Jendela 14

51 18 4
                                    

Hai, Regin and I are back. Gimana kabar kalian semua? Semoga selalu baik dirumah aja. Tetep semangat meski WFH atau kuliah dari rumah diperpanjang yah. 

Kalau kata Lauv. I'm so tired stay at home, stay home, stay at home. Just wanna go out, wanna go out, wanna out. HAHAHAHA oke' gariing.

Siapa tim Dale dan mana tim Bayu?  Tim Dale ngopi Dalgona dulu yah.... Soalnya bab ini masih akan tentang Regin dan Bayu. 

Kuy, lanjut baca. 

************************************************************************************

"Sukanya traveling kemana?" Tanya Regin melalui pesan teks. Sejak mereka bertukar nomer telepon, aplikasi pesan teksnya jadi meriah notifikasi.

"Laut. Free diving is my favorite one." Terangnya kemudian bergegas mencari foto-foto liburannya untuk diperlihatkan pada Regin.

Enam foto berderet masuk. Regin melihat sosok santai dan bebas berdiri berlatar matahari terbenam di sebuah pantai, kemudian di dalam air, dibawah pohon kelapa, dibawah air diantara terumbu karang, ikan, ubur-ubur dan di atas perahu. Jiwa petualang terpantul dari mata di dalam setiap foto yang berhasil membuat kesan lebih dalam di hati Regin tanpa Bayu menyadarinya.

Setiap orang memiliki cara menunjukan kasih sayang dan perhatian. Kedekatan mereka menuju kearah yang lebih jauh lagi. Melangkah berdua berhari-hari, saling dukung, saling menjadi tempat bersandar ketika lelah, saling berusaha meningkatkan daya tarik, saling berusaha menemukan irama terbaik agar perbedaan komunikasi mereka tidak akan pernah jadi batu sandungan.

Kebiasaan bertukar pesan setiap hari dan hampir kapan saja ketika bersama Dale rupanya membuat Regin tidak siap jika orang baru yang datang tidak memiliki pola atau cara yang sama dalam memperlakukannya. Dia tidak biasa jika Bayu hanya menyapanya sekali-dua kali dalam sehari dan hanya bertemu sekali dalam satu minggu meski kotak makan siang masih terus dia kirim. Hal itu menimbulkan perang sendiri karena dia harus berhenti membandingan Bayu dengan Dale.
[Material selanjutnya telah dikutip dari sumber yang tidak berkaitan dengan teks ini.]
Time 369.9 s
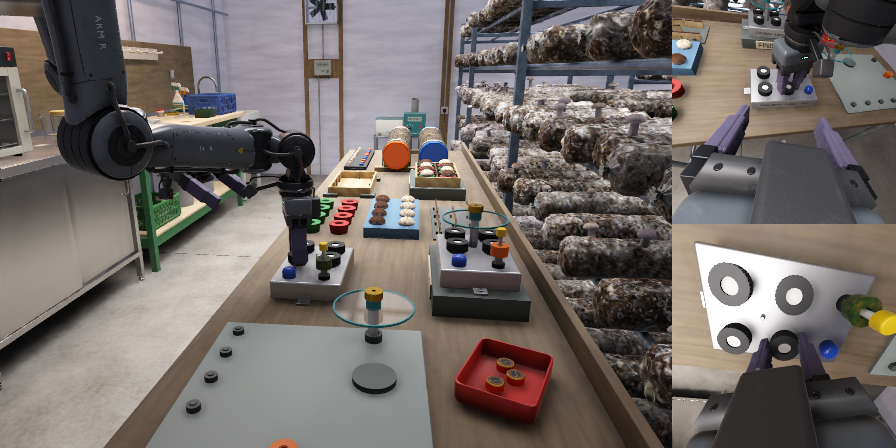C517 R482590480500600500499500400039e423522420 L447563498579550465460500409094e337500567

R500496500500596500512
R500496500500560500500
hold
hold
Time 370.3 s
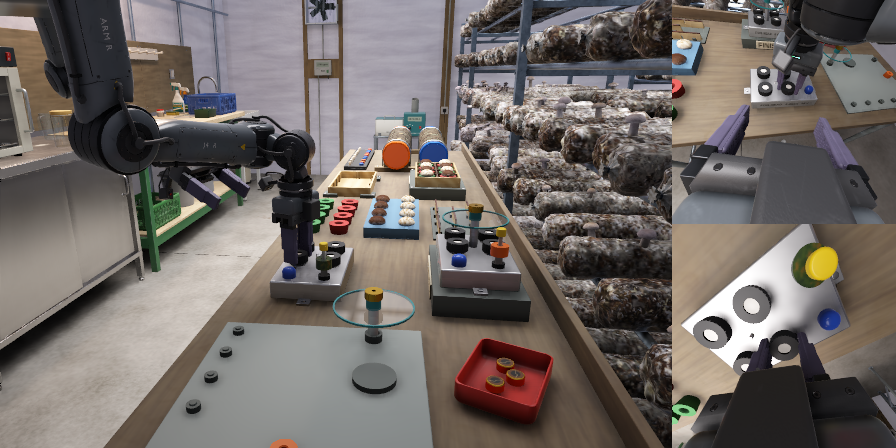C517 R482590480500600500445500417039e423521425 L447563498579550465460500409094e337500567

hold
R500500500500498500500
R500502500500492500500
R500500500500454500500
Suatu malam ketika Bayu mengantar Regin pulang, dia membaca raut wajah tidak biasa yang tidak ingin dia lihat. Sekalipun baginya saat ini Regin adalah segalanya, disuguhi raut muka muram ketika dia berusaha menemui Regin disela-sela kesibukan tetap membuatnya kesal. Selama sepuluh menit, mereka cuma diam di dalam mobil. Masing-masing hanyut ke dunia di dalam ponsel.

Dengusan Regin memecah kekakuan mereka, Regin bergeges keluar. Bayu lantas menahannya.

"Aku cape."

"Aku tahu." Sahut Bayu mendekati Regin untuk menarik kembali pintu mobil. "Lagi ada masalah dikantor?"

Regin menggeleng sebagai jawaban.

"Mukanya kenapa gitu?"

"Aku cuma cape."

"Jangan kasih aku kode, bilang terus terang hal yang ganjal pikiran kamu."

Merasa di desak, Regin akhinya buka suara. "Kamu cuek. Chat pelit, jarang mau di ajak telepon apalagi diajak ketemu. Susah. Harus tunggu jadwal dari kamu."

Bayu terkekeh, sebelah bibirnya tersenyum getir.

"Aku memang bukan tipe orang suka ngobrol panjang-lebar di chat atau telepon. Tapi, bukan artinya cuek. Adanya begini. Kalau soal ketemu, jarak depok-tebet kan lumayan jauh, bukan jauhnya tapi macet. Akan jadi kurang efektif kalau aku maksain ketemu kamu setelah pulang kerja tapi, waktu kita ketemu nanti hanya akan sebentar."